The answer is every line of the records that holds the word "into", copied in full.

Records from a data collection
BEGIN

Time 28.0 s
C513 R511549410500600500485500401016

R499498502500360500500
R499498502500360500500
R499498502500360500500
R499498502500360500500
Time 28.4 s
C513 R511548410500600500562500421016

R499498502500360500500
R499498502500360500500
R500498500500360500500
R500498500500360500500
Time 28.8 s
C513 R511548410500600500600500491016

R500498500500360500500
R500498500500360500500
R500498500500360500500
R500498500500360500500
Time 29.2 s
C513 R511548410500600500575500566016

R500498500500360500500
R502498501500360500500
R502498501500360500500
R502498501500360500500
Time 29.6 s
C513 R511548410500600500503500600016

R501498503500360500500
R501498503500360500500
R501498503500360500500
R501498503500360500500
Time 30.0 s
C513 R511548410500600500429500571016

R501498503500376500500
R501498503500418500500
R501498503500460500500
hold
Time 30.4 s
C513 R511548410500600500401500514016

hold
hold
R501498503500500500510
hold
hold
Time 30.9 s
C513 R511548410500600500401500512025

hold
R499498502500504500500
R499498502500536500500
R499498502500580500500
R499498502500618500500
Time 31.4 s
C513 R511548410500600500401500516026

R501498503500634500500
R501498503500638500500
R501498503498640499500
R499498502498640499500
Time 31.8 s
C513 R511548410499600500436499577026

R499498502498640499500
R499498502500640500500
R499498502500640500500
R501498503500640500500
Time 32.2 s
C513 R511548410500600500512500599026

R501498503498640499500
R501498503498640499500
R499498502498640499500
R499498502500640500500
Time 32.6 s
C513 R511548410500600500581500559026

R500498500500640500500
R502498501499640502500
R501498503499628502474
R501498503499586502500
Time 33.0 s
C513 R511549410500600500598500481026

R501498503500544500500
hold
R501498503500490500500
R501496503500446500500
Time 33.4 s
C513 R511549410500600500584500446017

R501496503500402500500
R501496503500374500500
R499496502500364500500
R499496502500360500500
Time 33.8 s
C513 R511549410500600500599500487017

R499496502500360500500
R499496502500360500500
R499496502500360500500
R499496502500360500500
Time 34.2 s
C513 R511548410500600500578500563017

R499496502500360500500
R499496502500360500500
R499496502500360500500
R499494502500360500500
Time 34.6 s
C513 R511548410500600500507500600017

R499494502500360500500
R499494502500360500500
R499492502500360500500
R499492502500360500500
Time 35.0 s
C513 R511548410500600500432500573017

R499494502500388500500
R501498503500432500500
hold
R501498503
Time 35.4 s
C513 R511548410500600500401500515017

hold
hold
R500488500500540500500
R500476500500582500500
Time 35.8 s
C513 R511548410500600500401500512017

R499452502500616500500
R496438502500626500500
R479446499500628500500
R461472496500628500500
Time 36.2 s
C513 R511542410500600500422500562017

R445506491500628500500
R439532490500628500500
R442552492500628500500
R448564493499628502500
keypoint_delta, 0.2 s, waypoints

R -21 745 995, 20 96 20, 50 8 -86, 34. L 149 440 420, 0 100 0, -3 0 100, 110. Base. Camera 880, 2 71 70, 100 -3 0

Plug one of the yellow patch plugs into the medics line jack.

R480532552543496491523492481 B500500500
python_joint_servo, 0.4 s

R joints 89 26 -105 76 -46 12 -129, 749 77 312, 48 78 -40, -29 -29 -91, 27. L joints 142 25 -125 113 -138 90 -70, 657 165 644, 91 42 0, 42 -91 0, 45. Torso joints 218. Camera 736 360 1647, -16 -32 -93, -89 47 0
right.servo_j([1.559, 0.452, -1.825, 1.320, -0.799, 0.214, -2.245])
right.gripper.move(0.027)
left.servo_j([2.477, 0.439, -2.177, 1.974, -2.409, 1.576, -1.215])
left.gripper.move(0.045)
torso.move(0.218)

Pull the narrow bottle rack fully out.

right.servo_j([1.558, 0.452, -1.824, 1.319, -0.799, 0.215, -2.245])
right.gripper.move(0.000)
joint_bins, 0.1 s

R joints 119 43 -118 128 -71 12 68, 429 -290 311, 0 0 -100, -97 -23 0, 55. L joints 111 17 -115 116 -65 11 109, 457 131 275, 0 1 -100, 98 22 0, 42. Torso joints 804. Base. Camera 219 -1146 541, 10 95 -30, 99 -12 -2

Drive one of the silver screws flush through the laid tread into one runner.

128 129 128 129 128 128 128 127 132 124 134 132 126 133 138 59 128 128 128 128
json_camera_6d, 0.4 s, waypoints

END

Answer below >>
Plug one of the yellow patch plugs into the medics line jack.
Drive one of the silver screws flush through the laid tread into one runner.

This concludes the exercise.